Schema of email delivery

An email agent is a program that is part of the email infrastructure, from composition by sender, to transfer across the network, to viewing by recipient. The best-known are message user agents (MUAs, aka, email clients) and message transfer agents (MTAs, programs that transfer email between clients), but finer divisions exist.

More precisely, this is a technical way of referring to functions performed by various programs, considering them as software agents: a given program may perform several functions, but while it is performing a given function (such as message transfer), it is referred to as a message transfer agent. These terms are most often used within internet standards, and technical discussions of email infrastructure, not by end users.

While the individual terms are widely used in internet standards and RFCs, there is no widely used umbrella term for these programs, though such a program may informally be referred to generically as an MxA, where "x" is a wildcard, as the programs are referred to by acronyms of this form, such as MUA and MTA, with "x" depending on role.

Email servers are built from one or more software packages, each of which carries out the functions of one or more MxA.

== Classification ==
The finest and most expansive classification in current use is into five functions in addition to the mail exchanger (MX):
- Message user agent (MUA)
- Message submission agent (MSA)
- Message transfer agent (MTA)
- Message delivery agent (MDA)
- Mail retrieval agent (MRA) (Unlike the above terms, this term is not supported by IETF documents, in which it is considered an MUA.)
The traditional division is into client-side (MUA) and server-side (MTA, notably sendmail), with the flow given as:
MUA → MTA → … → MTA → MUA,
Other divisions have been made to draw distinctions that some have found useful, which are detailed as follows.

A detailed flow of a message through these various agents is given at , and may be summarized as
MUA → MSA → MTA → … → MTA → MDA →→ MRA →→ MUA,
with the arrow styles changing to distinguish between push steps (→) and pull steps (→→).

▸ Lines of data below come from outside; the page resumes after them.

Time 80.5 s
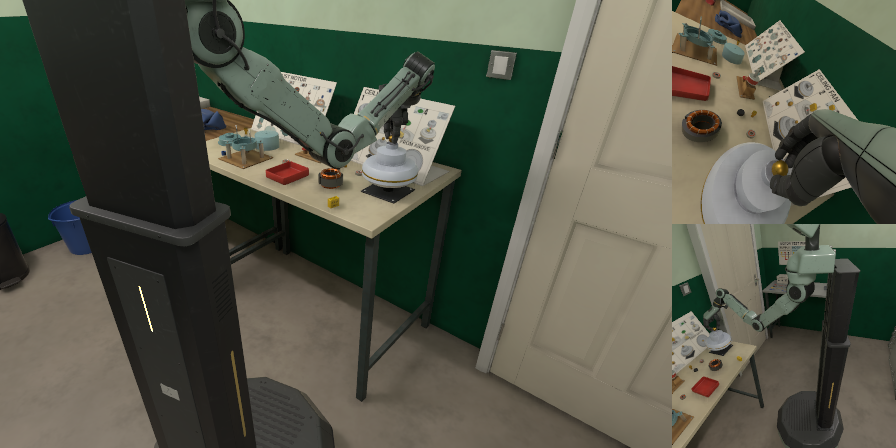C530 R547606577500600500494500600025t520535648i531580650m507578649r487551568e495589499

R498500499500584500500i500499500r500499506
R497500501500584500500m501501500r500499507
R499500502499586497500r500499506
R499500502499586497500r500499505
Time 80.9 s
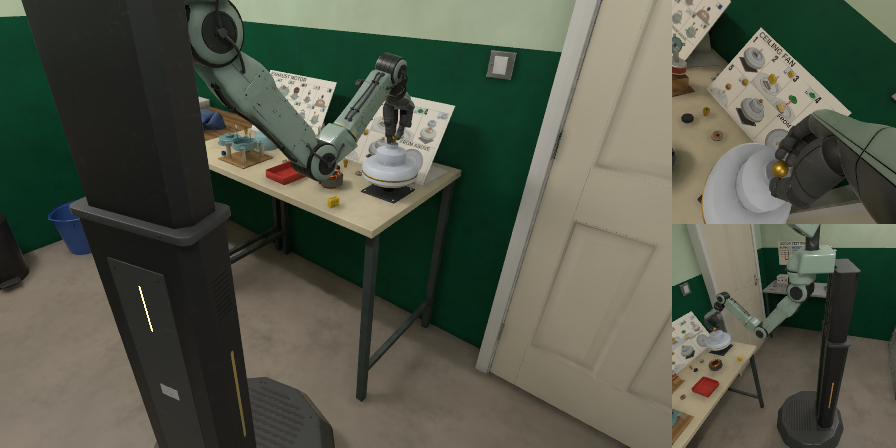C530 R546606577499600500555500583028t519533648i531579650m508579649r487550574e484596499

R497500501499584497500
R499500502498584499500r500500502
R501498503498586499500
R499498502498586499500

Another source gives the flow as:
MUA → (MSA) → MTA → … → MX → MDA →→ MRA/MUA,

Programs such as fetchmail which retrieve mail from a server but do not provide a human interface for viewing or other client tasks are referred to as MRAs – they provide retrieval but no other client functions. Traditionally and in internet standards (such as the recent RFC 5598) these are referred to as a type of MUA, because they are client-side and hence outside the scope of internet standards, and indeed many MUAs perform MRA functions. However, traditional Unix mail readers such as elm, Pine, or mutt would often not include MRA functions (or only optionally), reading mail that had already been delivered to a mailbox file (formally, delivered by an MDA).

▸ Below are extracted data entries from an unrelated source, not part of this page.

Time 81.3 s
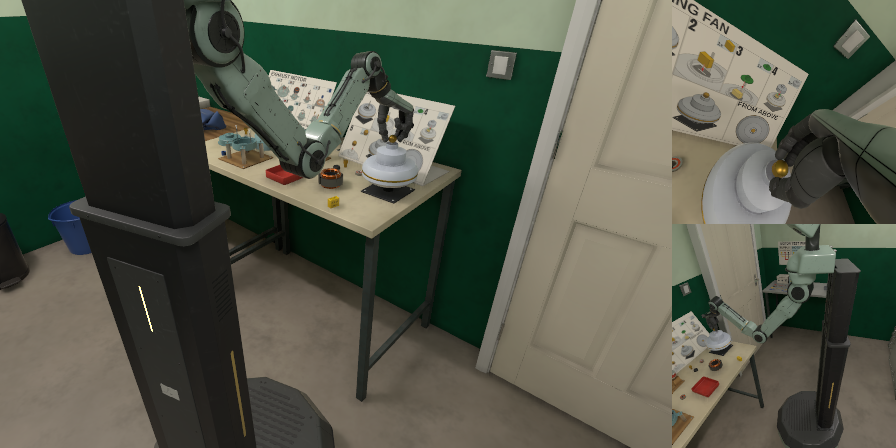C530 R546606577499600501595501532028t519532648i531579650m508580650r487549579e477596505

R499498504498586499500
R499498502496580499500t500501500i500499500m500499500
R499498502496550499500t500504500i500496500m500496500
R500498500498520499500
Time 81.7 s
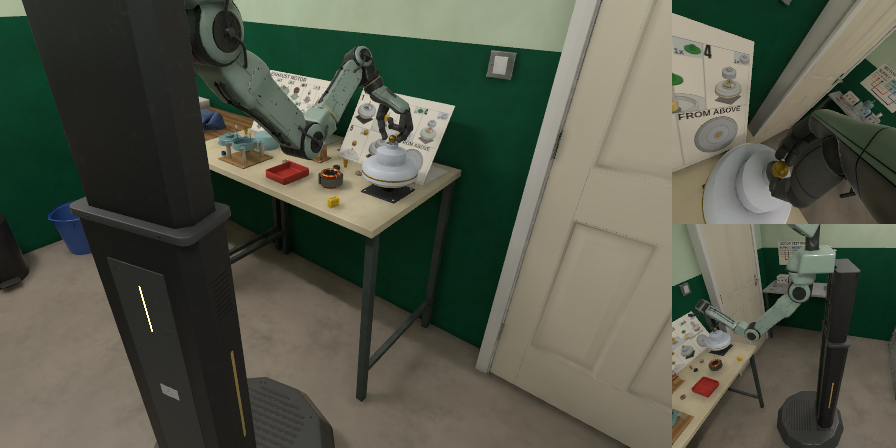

Broadly and traditionally, any program that transfers mail between the ends (all server-side functions) is an MTA. More finely and more recently, the endpoints of the chain have been distinguished, with the initial client-server step referred to as submission, and the final server-client step referred to as delivery. The motivation for distinguishing the MSA role has largely been security, with MUA–MSA interactions (initial submission) receiving greater scrutiny than MTA–MTA (server–server) transfers. The delivery (MDA) stage is where such tasks as filtering (of undesired messages) and filing (into separate folders) occur, and are the start of the user agent; traditionally this was done via procmail, while today it may be done via server-side programs, often using spam filters such as SpamAssassin. The MDA can be said to work "before the message hits the user's mailbox".